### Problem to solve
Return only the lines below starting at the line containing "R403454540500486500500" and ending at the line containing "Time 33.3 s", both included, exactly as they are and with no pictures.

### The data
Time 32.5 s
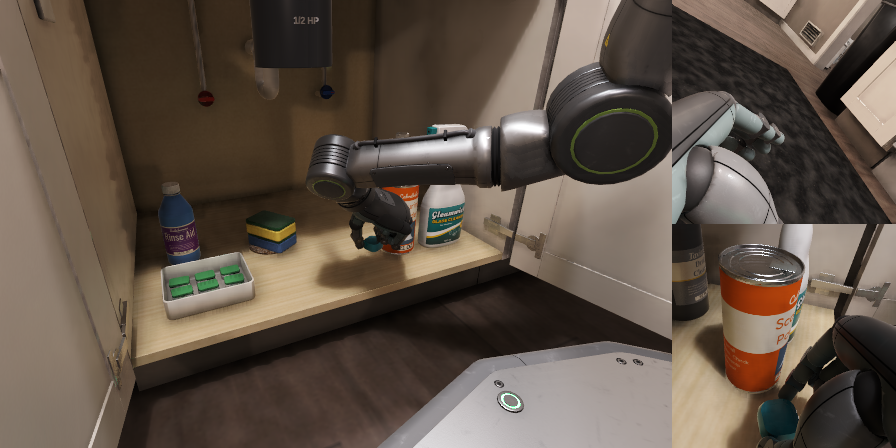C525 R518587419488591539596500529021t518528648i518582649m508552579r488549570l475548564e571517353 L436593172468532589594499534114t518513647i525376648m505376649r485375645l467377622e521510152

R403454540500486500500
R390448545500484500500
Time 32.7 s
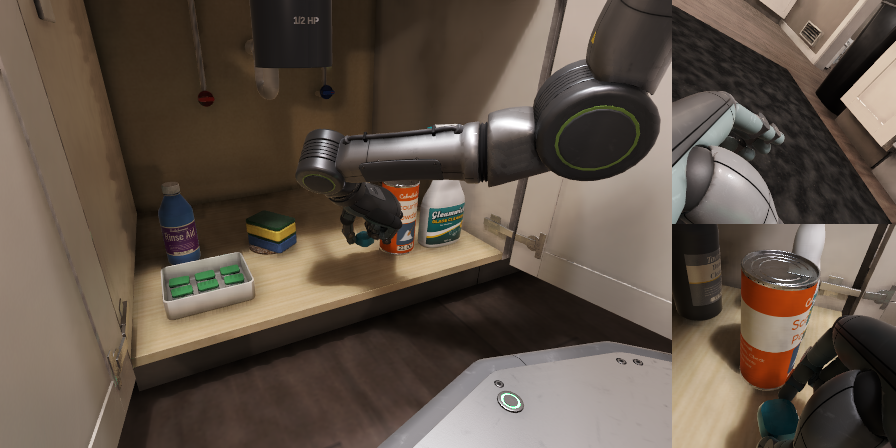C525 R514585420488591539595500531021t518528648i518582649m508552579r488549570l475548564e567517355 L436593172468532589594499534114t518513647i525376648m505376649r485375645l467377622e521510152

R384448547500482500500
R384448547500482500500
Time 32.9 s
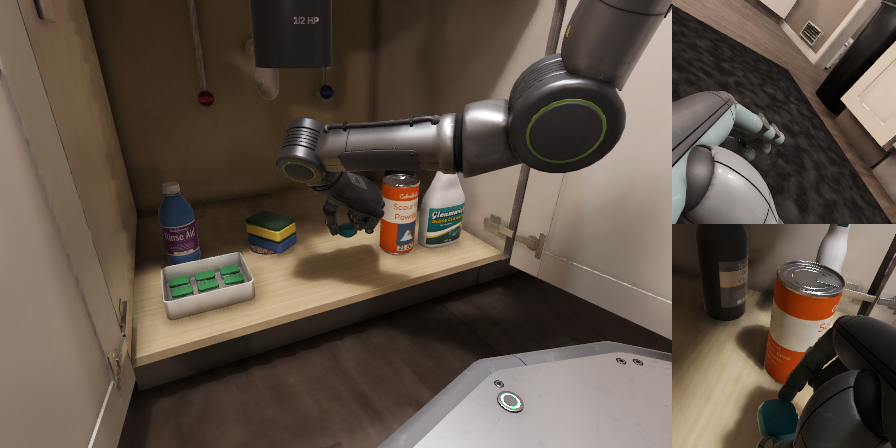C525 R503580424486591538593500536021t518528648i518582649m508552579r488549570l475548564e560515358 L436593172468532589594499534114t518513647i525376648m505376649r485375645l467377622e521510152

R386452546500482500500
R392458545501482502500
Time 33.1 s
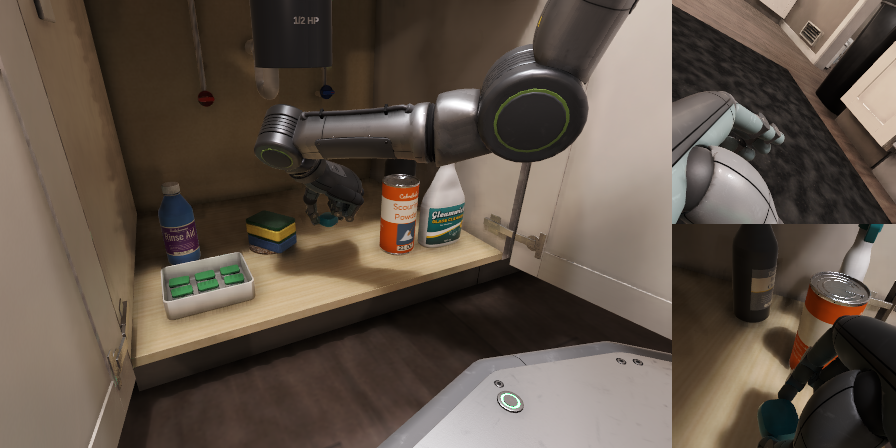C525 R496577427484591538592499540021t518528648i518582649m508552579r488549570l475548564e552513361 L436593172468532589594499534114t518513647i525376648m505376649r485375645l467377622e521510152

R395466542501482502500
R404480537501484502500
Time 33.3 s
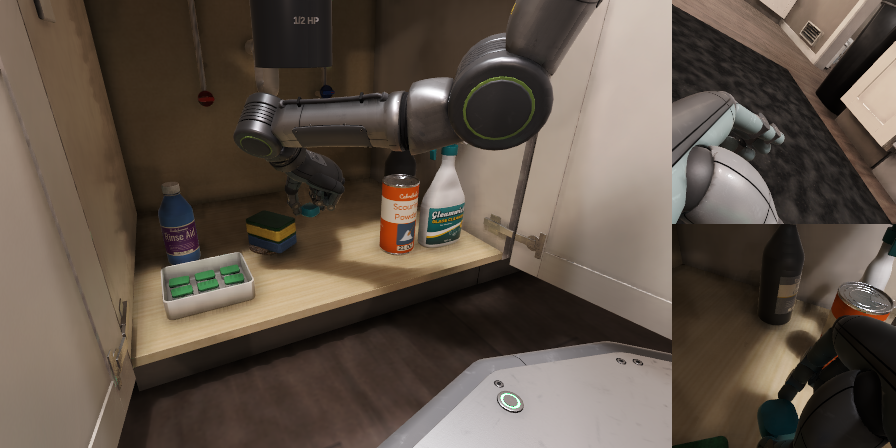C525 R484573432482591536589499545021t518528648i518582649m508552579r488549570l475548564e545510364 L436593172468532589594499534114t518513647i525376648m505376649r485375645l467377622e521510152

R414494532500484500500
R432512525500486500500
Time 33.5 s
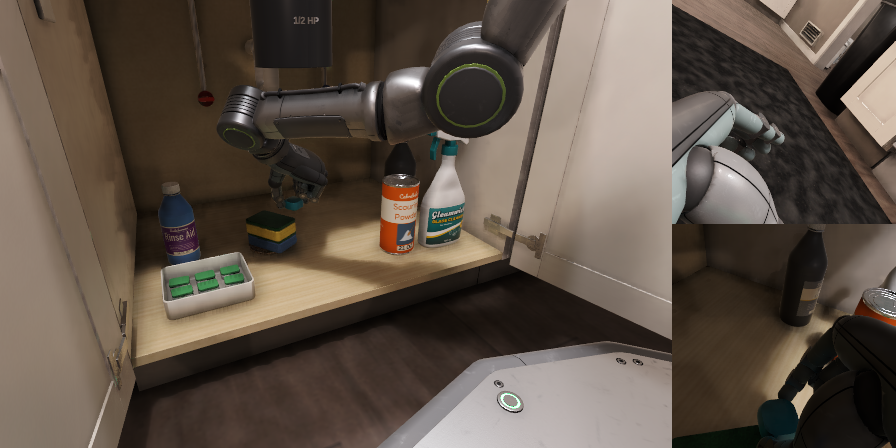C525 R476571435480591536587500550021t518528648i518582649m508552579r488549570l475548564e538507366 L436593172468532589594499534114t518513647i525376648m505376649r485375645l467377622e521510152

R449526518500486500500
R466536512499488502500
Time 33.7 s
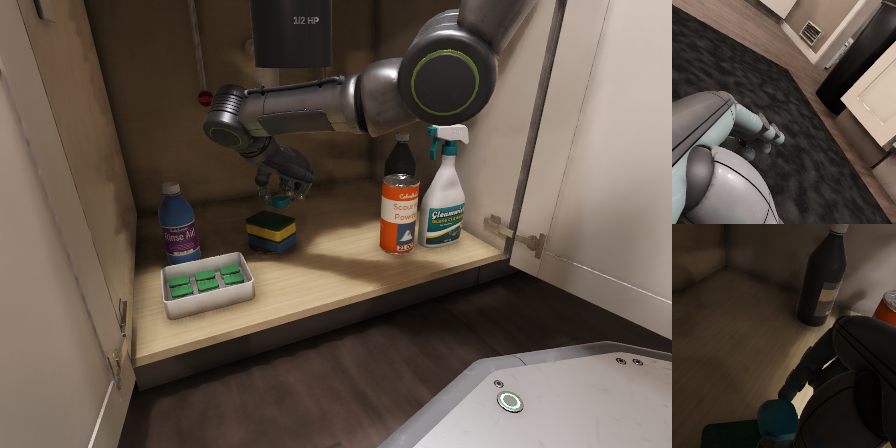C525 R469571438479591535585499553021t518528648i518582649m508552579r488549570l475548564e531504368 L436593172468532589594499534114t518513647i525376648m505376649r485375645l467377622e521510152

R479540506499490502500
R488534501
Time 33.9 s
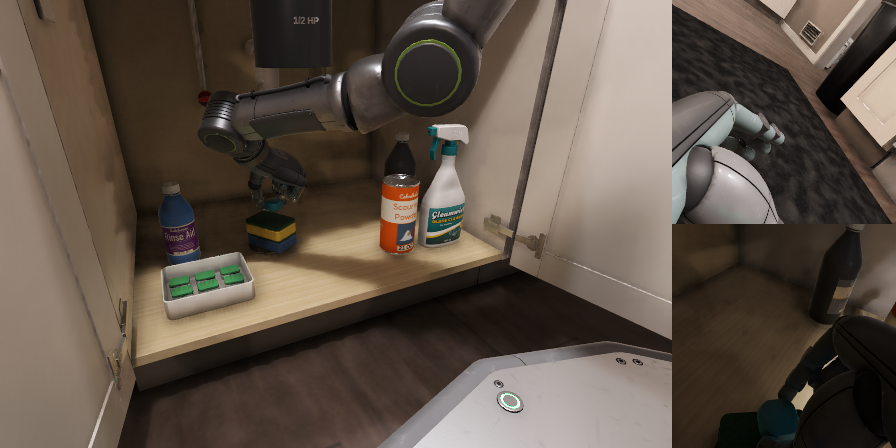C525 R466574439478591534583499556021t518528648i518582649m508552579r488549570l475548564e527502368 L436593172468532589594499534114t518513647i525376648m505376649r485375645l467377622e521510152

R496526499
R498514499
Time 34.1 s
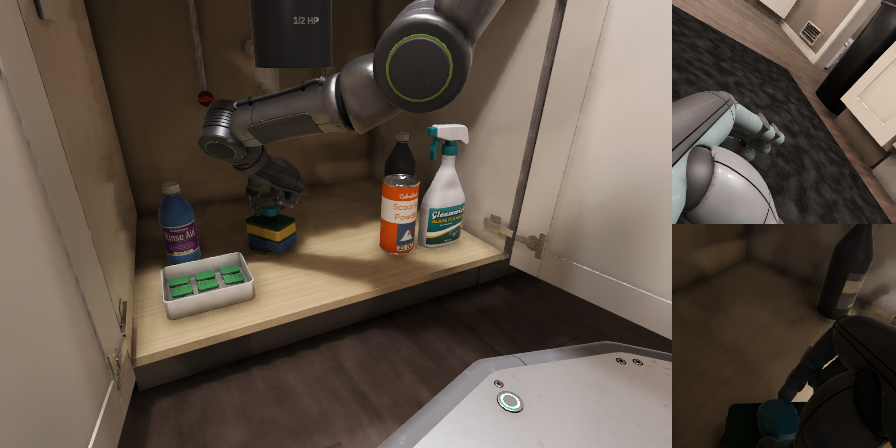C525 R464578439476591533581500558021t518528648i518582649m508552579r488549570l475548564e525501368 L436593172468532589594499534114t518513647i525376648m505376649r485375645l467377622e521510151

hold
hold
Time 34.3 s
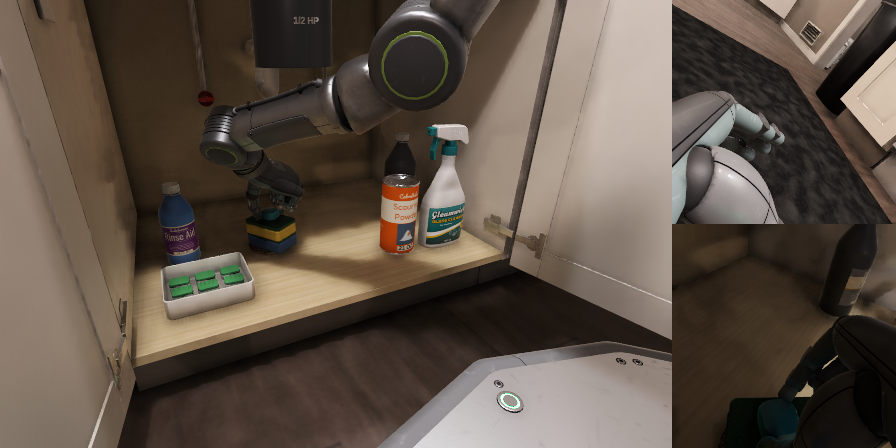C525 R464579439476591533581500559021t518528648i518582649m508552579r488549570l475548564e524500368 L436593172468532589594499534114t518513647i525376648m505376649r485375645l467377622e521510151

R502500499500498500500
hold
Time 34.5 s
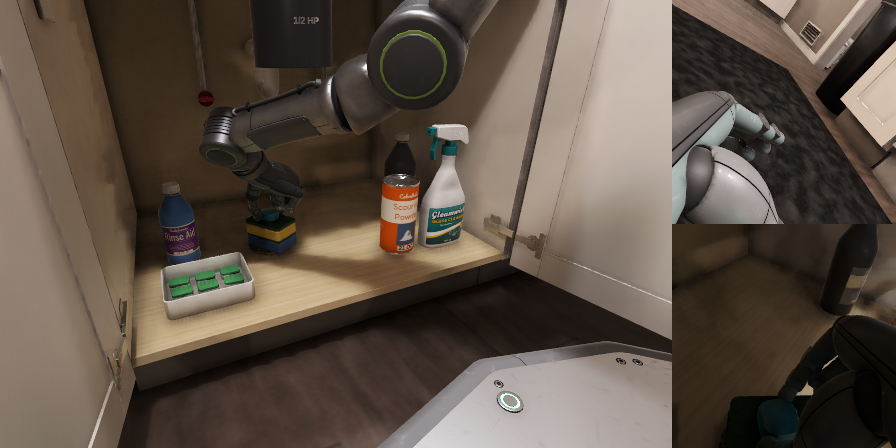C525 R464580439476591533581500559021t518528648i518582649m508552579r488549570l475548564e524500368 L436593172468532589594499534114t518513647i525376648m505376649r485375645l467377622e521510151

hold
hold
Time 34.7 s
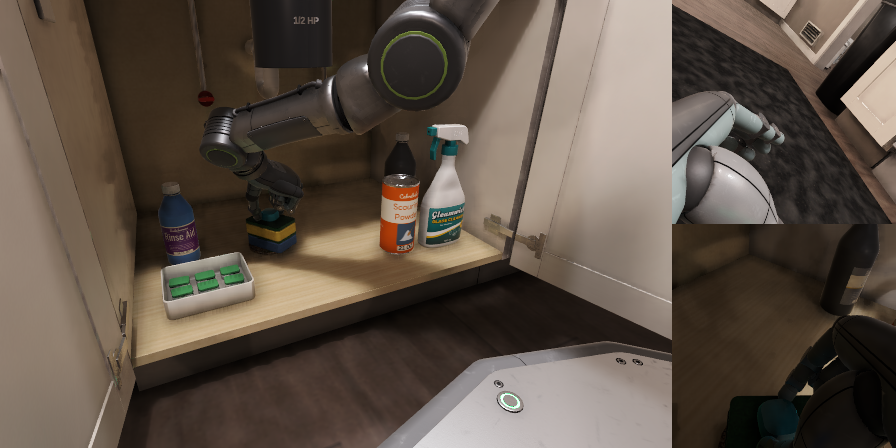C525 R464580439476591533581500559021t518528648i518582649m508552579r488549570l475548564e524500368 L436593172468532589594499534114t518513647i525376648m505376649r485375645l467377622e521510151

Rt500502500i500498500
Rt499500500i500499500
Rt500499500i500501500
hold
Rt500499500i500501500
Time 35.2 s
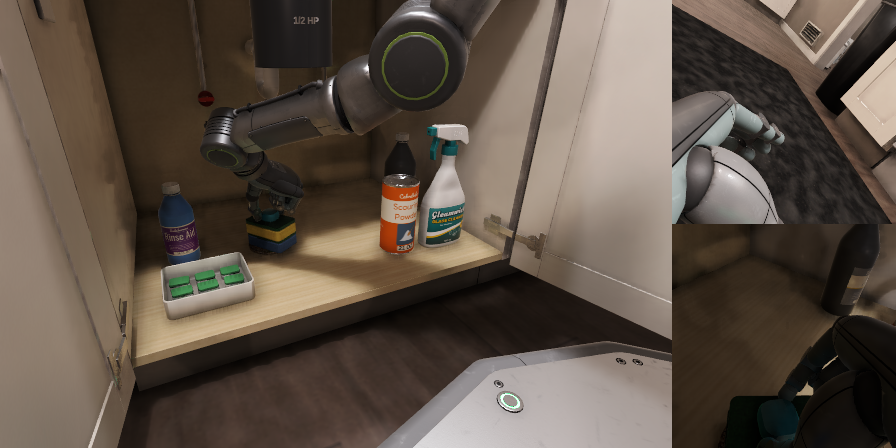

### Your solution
R403454540500486500500
R390448545500484500500
Time 32.7 s
C525 R514585420488591539595500531021t518528648i518582649m508552579r488549570l475548564e567517355 L436593172468532589594499534114t518513647i525376648m505376649r485375645l467377622e521510152

R384448547500482500500
R384448547500482500500
Time 32.9 s
C525 R503580424486591538593500536021t518528648i518582649m508552579r488549570l475548564e560515358 L436593172468532589594499534114t518513647i525376648m505376649r485375645l467377622e521510152

R386452546500482500500
R392458545501482502500
Time 33.1 s
C525 R496577427484591538592499540021t518528648i518582649m508552579r488549570l475548564e552513361 L436593172468532589594499534114t518513647i525376648m505376649r485375645l467377622e521510152

R395466542501482502500
R404480537501484502500
Time 33.3 s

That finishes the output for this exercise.